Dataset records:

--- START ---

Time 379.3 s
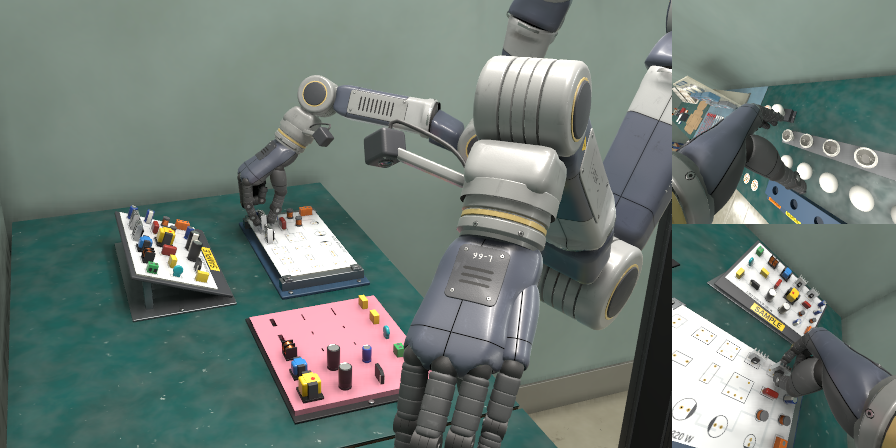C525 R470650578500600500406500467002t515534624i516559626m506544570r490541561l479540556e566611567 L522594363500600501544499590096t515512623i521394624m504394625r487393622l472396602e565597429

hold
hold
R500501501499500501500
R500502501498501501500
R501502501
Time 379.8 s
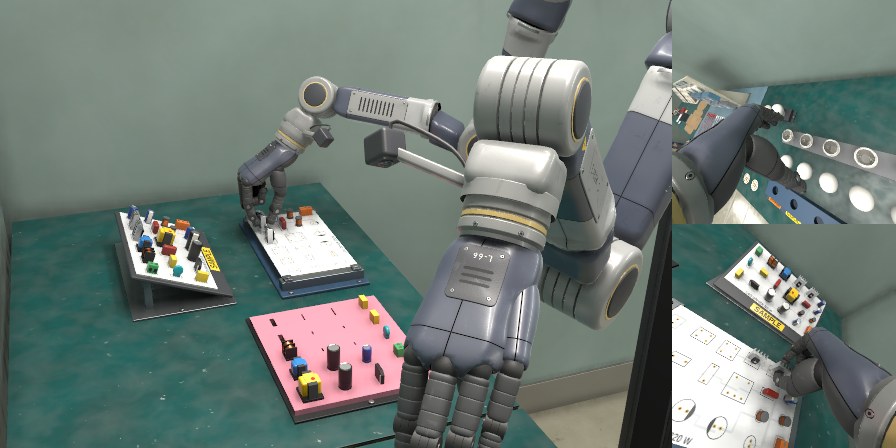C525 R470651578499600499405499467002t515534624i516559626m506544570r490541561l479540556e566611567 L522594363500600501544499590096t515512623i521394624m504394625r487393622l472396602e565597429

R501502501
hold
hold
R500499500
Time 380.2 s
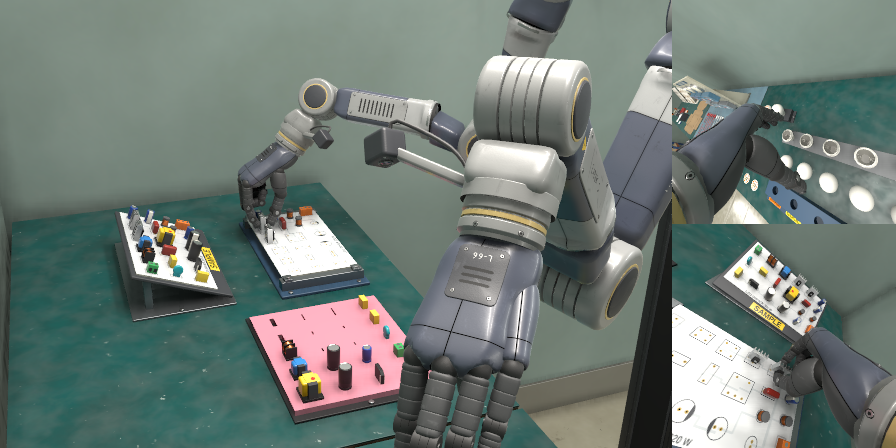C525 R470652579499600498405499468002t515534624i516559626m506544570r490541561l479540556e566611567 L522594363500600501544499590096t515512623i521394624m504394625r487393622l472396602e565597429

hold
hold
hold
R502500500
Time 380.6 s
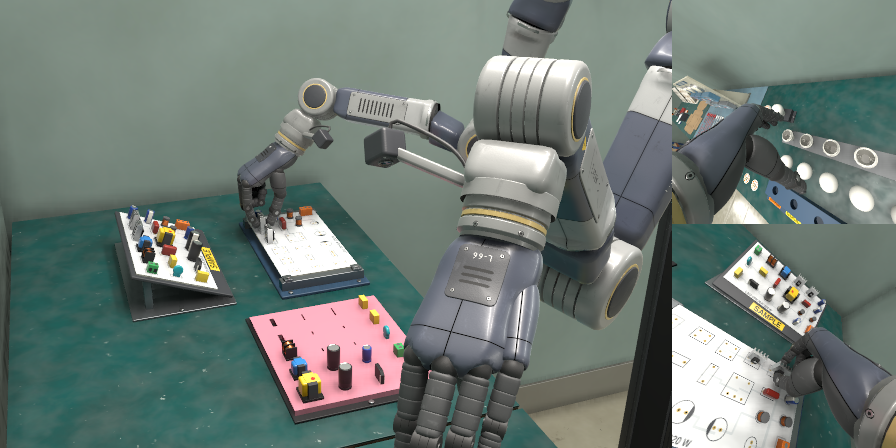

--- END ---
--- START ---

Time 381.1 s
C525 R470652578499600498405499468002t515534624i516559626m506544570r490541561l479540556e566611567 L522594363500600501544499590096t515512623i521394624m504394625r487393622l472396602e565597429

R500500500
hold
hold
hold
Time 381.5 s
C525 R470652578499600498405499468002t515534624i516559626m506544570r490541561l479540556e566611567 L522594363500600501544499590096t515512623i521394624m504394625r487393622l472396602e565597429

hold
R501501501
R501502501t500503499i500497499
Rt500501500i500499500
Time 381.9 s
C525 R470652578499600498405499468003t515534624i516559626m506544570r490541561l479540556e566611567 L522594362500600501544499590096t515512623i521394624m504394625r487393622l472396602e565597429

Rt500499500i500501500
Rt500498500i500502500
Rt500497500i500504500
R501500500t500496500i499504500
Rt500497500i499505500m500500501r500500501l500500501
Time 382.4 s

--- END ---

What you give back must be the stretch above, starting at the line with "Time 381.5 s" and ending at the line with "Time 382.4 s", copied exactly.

Time 381.5 s
C525 R470652578499600498405499468002t515534624i516559626m506544570r490541561l479540556e566611567 L522594363500600501544499590096t515512623i521394624m504394625r487393622l472396602e565597429

hold
R501501501
R501502501t500503499i500497499
Rt500501500i500499500
Time 381.9 s
C525 R470652578499600498405499468003t515534624i516559626m506544570r490541561l479540556e566611567 L522594362500600501544499590096t515512623i521394624m504394625r487393622l472396602e565597429

Rt500499500i500501500
Rt500498500i500502500
Rt500497500i500504500
R501500500t500496500i499504500
Rt500497500i499505500m500500501r500500501l500500501
Time 382.4 s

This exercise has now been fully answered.